Tipos de Mapa no Power BI

O que você irá ler aqui

Como escolher o melhor tipo de mapa no Power BI para suas análises (sem errar)

Você já se pegou olhando pra um dashboard e pensando “esse mapa não tá ajudando em nada”? Se sim, provavelmente o problema não é o dado. É o tipo de mapa escolhido.

Um mapa bem escolhido faz a resposta pular na tela. Um mapa mal escolhido esconde o que importa e ainda leva quem consome o relatório a conclusão errada. E o que muita gente não sabe é que o Power BI oferece tipos de mapa bem diferentes, cada um pensado pra responder um tipo específico de pergunta.

Neste guia, você vai entender os quatro tipos de mapa mais úteis do dia a dia, quando cada um brilha e quando cada um só atrapalha. Sem enrolação e com exemplos que você provavelmente já viu no seu trabalho.

Por que a escolha do mapa importa tanto

Imagina duas situações que você já deve ter visto:

Um gestor abre o dashboard e vê um mapa cheio de pontos coloridos. Pra tentar entender, precisa passar o mouse em cada bolinha, uma por uma. No fim, desiste e pede pra você mandar a informação em uma planilha.

Outro gestor abre outro dashboard e em três segundos consegue dizer “estamos indo bem no Sudeste, precisamos entender o que tá acontecendo no Nordeste”. O mapa entregou a resposta antes mesmo dela terminar de tomar o café.

A diferença nem sempre está no dado, mas sim muitas vezes está no tipo de mapa escolhido. Cada tipo foi feito pra responder uma pergunta específica. Quando você acerta essa combinação, o mapa trabalha por você.

Vamos ver agora os 4 principais tipos de mapa disponíveis no Power BI com a indicação de quando usar e não usar cada um deles. 

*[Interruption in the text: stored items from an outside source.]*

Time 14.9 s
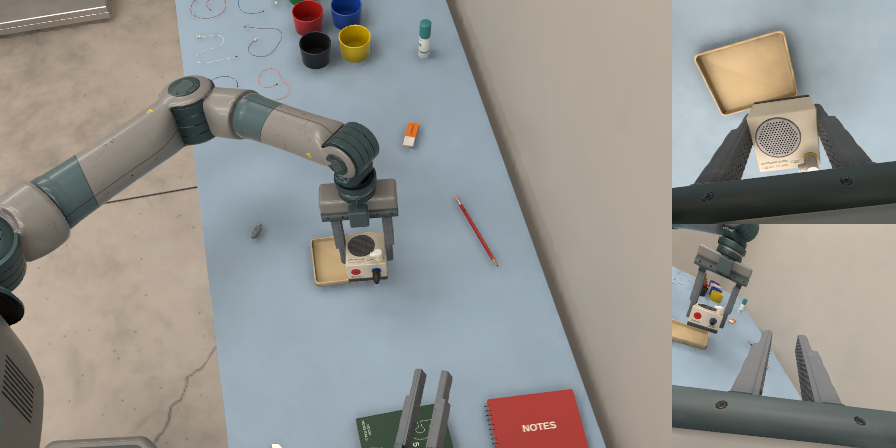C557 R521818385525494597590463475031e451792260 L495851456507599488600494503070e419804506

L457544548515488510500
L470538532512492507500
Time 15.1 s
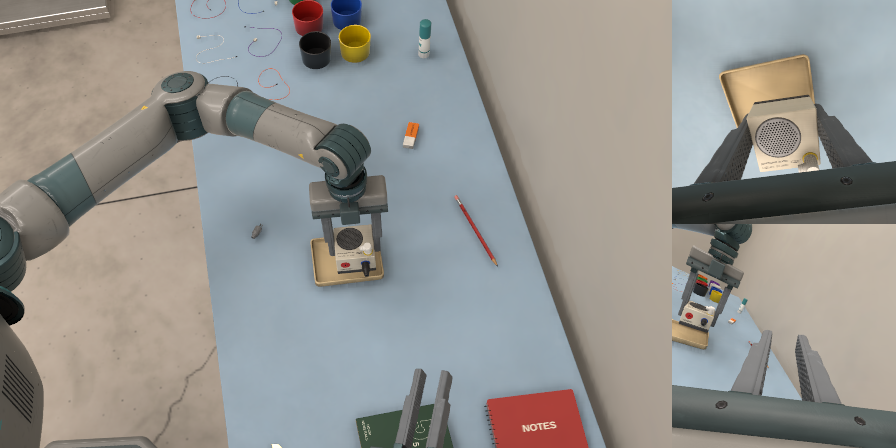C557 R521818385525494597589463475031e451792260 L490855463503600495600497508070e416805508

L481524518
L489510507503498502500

1. Mapa de Bolhas (Bubble Map): o clássico pra mostrar volume

Mapa de Bolhas - Bubble Map

O Mapa de Bolhas é aquele que você provavelmente já viu mil vezes. Sabe aquele mapa com bolinhas de tamanhos diferentes espalhadas por cima? É esse.

Cada bolha representa uma localização (uma cidade, uma loja, um endereço, um cliente). E o tamanho da bolha varia conforme um valor numérico. Quanto maior a bolha, maior o valor.

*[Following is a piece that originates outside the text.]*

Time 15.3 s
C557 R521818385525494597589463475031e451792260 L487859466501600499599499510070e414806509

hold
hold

Como funciona na prática: se você tem uma tabela com todas as suas lojas e o faturamento de cada uma, o Mapa de Bolhas vai posicionar cada loja no lugar certo do mapa e usar o tamanho da bolha pra mostrar quanto cada uma faturou. Você bate o olho e já sabe onde estão suas lojas maiores.

Quando usar:

  • Comparar volume entre diferentes localidades (vendas por cidade, atendimentos por loja, ocorrências por município)
  • Mostrar concentração de dados em pontos específicos, como quantas lojas você tem por cidade
  • Analisar cobertura geográfica quando cada ponto é uma unidade real (uma loja, um cliente, um evento)

Quando não usar:

  • Quando você tem centenas ou milhares de pontos e o mapa vira uma sopa de bolhas sobrepostas
  • Quando o que interessa é a região inteira, não cada ponto específico
  • Quando as bolhas grandes cobrem as pequenas e a leitura fica confusa

Dica de ouro: evite excesso de pontos. Se o seu mapa tá parecendo uma placa de circuito, o Bubble Map deixou de ajudar e virou parte do problema. Nesses casos, pense em agrupar por região ou usar Mapa de Calor.

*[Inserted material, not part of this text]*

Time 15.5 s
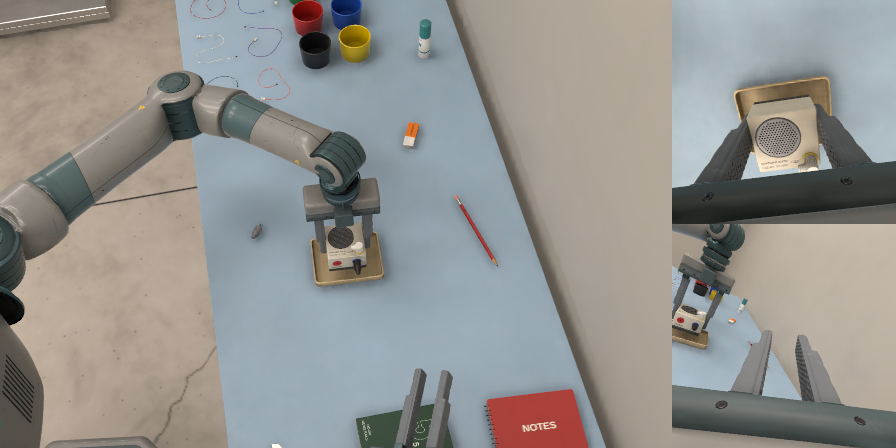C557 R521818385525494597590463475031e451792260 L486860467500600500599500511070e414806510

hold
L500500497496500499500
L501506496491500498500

2. Mapa Coroplético (Filled Map): quando a região é o que importa

Mapa CoropléticoCoroplético é uma palavra difícil, mas o conceito é simples. É aquele mapa em que estados, regiões ou países inteiros aparecem coloridos, com tons mais escuros ou claros dependendo do valor. Você já viu em pesquisa eleitoral, em mapa de casos por estado, em análise de renda por região.

A ideia é que a cor mostra a intensidade do que você está medindo. Verde mais escuro pode significar mais vendas, azul mais claro pode significar menos clientes. Simples e visualmente potente.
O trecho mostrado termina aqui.